Nella notte tra giovedì 27 e venerdì 28 agosto da New York sarà visibile un’eclissi lunare parziale particolarmente profonda, tanto vicina alla totalità da lasciare illuminata direttamente dal Sole soltanto una piccola parte del disco lunare. Al momento massimo il 96,2 per cento della superficie visibile della Luna sarà dentro l’ombra più scura proiettata dalla Terra. Tecnicamente resterà quindi un’eclissi parziale, anche se a occhio nudo potrà assomigliare molto a una totale. La NASA la definisce una «deep partial eclipse» e calcola una copertura del 96,3 per cento, una piccola differenza dovuta ai metodi di calcolo.

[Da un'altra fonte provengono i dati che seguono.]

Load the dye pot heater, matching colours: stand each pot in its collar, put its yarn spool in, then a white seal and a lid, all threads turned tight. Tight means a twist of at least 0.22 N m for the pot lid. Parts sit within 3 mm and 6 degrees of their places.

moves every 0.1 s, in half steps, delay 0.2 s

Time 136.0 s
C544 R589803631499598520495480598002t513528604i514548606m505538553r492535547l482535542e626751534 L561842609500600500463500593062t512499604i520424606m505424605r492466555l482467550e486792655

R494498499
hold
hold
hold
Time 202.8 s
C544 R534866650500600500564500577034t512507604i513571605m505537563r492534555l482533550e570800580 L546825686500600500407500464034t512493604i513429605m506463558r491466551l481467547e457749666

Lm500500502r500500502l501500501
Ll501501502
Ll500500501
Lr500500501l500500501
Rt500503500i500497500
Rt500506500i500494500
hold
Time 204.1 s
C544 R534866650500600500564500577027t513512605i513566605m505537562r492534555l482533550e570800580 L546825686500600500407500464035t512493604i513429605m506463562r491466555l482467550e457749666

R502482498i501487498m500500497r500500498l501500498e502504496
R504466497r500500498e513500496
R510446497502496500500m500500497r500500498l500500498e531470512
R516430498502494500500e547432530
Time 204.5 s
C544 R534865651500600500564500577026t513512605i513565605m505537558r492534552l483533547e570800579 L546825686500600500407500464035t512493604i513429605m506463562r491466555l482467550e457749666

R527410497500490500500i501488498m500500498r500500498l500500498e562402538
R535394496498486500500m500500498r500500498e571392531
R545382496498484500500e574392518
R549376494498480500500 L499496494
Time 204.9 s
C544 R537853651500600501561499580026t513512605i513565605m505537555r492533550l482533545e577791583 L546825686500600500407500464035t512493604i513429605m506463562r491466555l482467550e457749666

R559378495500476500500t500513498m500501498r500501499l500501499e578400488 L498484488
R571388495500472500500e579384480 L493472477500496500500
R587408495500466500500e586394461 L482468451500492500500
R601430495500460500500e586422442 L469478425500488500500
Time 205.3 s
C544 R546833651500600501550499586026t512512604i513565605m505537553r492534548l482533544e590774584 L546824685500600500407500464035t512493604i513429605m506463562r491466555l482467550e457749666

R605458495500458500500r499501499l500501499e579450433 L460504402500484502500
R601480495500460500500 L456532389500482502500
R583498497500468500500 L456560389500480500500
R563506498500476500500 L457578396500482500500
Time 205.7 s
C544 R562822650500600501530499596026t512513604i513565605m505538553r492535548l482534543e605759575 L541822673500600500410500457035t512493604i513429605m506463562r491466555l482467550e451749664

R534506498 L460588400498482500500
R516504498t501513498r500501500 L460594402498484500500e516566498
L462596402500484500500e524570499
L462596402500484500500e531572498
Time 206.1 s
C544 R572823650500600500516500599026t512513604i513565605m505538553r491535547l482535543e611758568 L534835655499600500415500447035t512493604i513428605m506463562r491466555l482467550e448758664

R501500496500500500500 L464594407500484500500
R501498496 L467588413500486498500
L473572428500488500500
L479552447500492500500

Per chi si trova a New York l’intero fenomeno sarà visibile, a condizione naturalmente che il cielo sia abbastanza libero dalle nuvole. La prima fase comincerà alle 21:23 di giovedì, quando la Luna entrerà nella penombra terrestre: all’inizio il cambiamento sarà molto lieve e potrebbe essere difficile da distinguere. Alle 22:33 inizierà invece l’eclissi parziale vera e propria e sul disco lunare comparirà progressivamente il bordo scuro dell’ombra della Terra. Il massimo sarà raggiunto alle 00:12 di venerdì 28 agosto, con la Luna a circa 38 gradi sopra l’orizzonte, verso sud-sudest. La fase parziale terminerà alle 1:52, mentre l’ultima parte dell’eclissi penombrale finirà alle 3:01. In tutto, il fenomeno durerà poco meno di cinque ore e quaranta minuti.
La percentuale molto alta di copertura renderà questa eclissi diversa dalle parziali più comuni. Nel momento centrale resterà fuori dall’ombra soltanto una sottile porzione della Luna, molto più chiara del resto del disco. La parte oscurata potrà invece assumere tonalità rosse, arancioni o ramate. È lo stesso fenomeno che si osserva durante le cosiddette «lune di sangue», anche se questa volta non ci sarà una vera fase di totalità.
Il colore dipende dall’atmosfera terrestre. Quando la Terra si trova tra il Sole e la Luna, blocca quasi tutta la luce solare diretta, ma una piccola quantità riesce comunque ad attraversarne l’atmosfera e a raggiungere la superficie lunare. Le lunghezze d’onda più corte, soprattutto quelle blu e violette, vengono disperse più facilmente; quelle rosse e arancioni attraversano meglio l’atmosfera e vengono deviate verso la Luna. È sostanzialmente lo stesso processo che rende rossi o arancioni molti tramonti. L’intensità del colore non è sempre uguale e dipende anche dalla quantità di polvere, aerosol e nuvole presenti nell’atmosfera terrestre in quel momento.
Per osservare l’eclissi non serviranno occhiali protettivi, a differenza di quanto avviene con quelle solari. Si potrà guardare direttamente la Luna per tutta la durata dell’evento. Un binocolo o un piccolo telescopio potranno rendere più evidente il contrasto tra la parte immersa nell’ombra e la sottile zona che resterà illuminata dal Sole, ma non sono indispensabili. La Luna sarà inoltre abbastanza alta nel cielo durante la fase centrale, quindi dalla città servirà soprattutto trovare un punto con una visuale libera verso sud e, ovviamente, sperare nelle condizioni meteorologiche.
L’eclissi del 28 agosto arriva poco più di due settimane dopo quella solare del 12 agosto. Quell’eclissi era stata totale in alcune zone della Groenlandia, dell’Islanda, della Spagna e del Nord Atlantico, mentre da New York era stata visibile soltanto come eclissi parziale, con il massimo intorno alle 13:54. L’eclissi lunare di questa settimana sarà quindi il fenomeno astronomico più evidente dei due per chi si trova in città. Nei prossimi anni da New York saranno visibili altre eclissi lunari, comprese due penombrali nel 2027 e una parziale nel gennaio del 2028; per vedere dalla città una nuova eclissi lunare totale bisognerà invece aspettare la notte tra il 25 e il 26 giugno 2029, quando la totalità durerà circa un’ora e quarantadue minuti.